I was reading about monad transformers and found this apparently well known article - A Gentle Introduction to Monad Transformers. What caught my attention was the part where the author describes an applicative instance for a makeshift ExceptT transformer, but leaves a warning mentioning that that instance is unlawful.

Here's the code:

data EitherIO e a = EitherIO {
    runEitherIO :: IO (Either e a)
}

instance Functor (EitherIO e) where
    fmap f = EitherIO . fmap (fmap f) . runEitherIO

instance Applicative (EitherIO e) where
    pure    = EitherIO . return . Right
    f <*> x = EitherIO $
        liftA2 (<*>)
            (runEitherIO f)
            (runEitherIO x)

And the warning:

Warning: A very sharp-sighted reader has pointed out to me that this applicative instance is unlawful. Specifically, it executes the side effects of the right-hand side unconditionally. The expectation of a lawful instance is that it should only execute the side-effects of the right-hand side if the left-hand side was a successful operation.

I am assuming that specifically the implementation of <*> is the problem.

So my main question is: which laws exactly does this instance not satisfy?

From what I can see, the four applicative laws are satisfied (I might be wrong of course). The author says that the problem is that side effects on the right (I am assuming, to the right of <*>) are executed even if the left-hand side was not a successful operation (I am assuming, "successful operation" means that the IO action would yield a Right value when executed).

While I can see that it makes sense from a usage standpoint, it would still be enlightening to see which laws exactly are not satisfied here, and why.

Also, the explanation of why the instance is unlawful mentions side-effects, which makes the reasoning kind of apply only for the IO monad? But at the end of the text, as a finishing move, we change the IO monad to a general monad and make it a parameter of the described data type. This leads me to another question: if we imagine that I was writing this monad transformer myself, what kind of reasoning would I need to apply, to notice that the described applicative instance is indeed unlawful, without resorting to thinking about specific monads that could be used with this transformer?

Answer 1

The Applicative instance is lawful. In fact, it's the same instance as Compose IO (Either e). Compositions of applicative functors are applicative (this is one of the very nice things that applicatives have that monads don't).

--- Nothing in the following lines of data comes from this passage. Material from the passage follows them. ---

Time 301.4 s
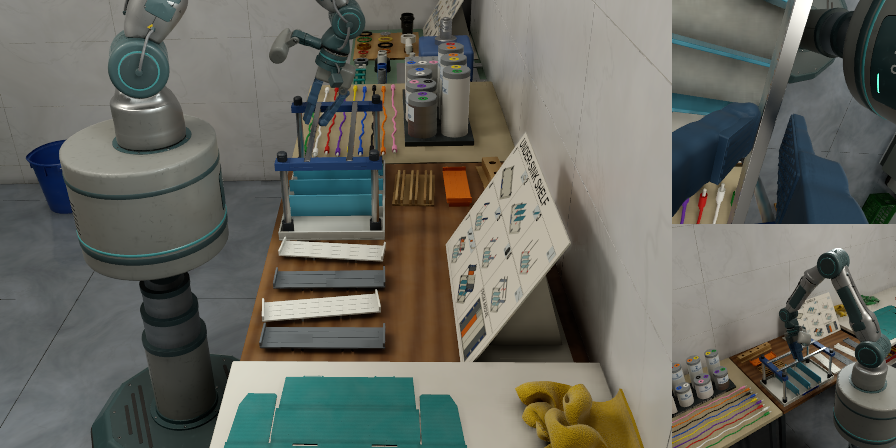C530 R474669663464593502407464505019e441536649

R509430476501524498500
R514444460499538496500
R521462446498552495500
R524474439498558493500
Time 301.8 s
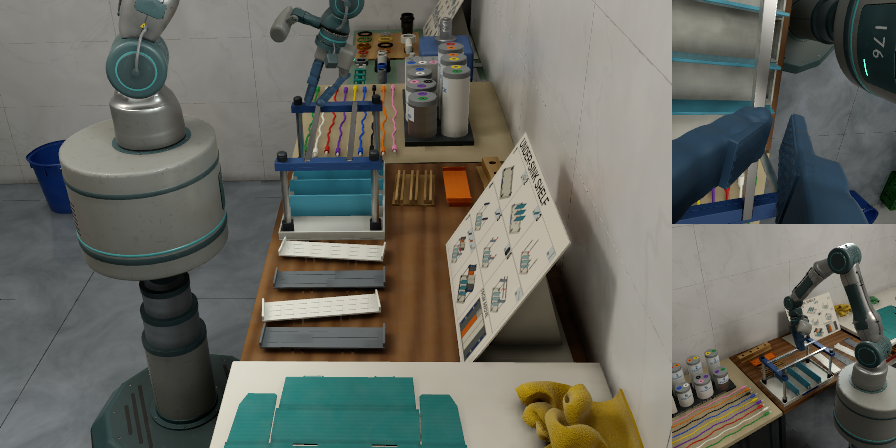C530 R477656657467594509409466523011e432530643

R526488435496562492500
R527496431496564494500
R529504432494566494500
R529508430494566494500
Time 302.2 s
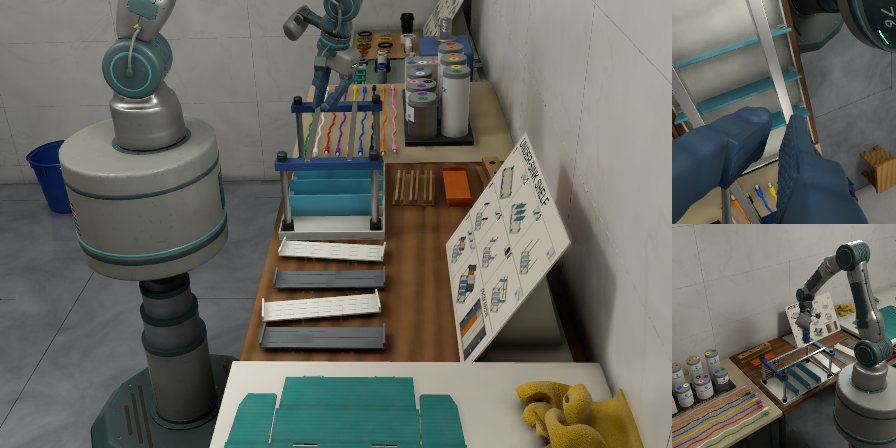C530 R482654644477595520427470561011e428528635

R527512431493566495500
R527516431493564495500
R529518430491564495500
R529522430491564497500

However, the following is also listed in the laws section of the documentation:

If f is also a Monad, it should satisfy

pure = return
(<*>) = ap
(*>) = (>>)

And this is where the problem is, since there can be no monad that corresponds to the given applicative (this is where the comment about conditional execution of the RHS comes into play). So the Applicative and Monad instances, while each in isolation is lawful, do not agree, and that is punishable by death.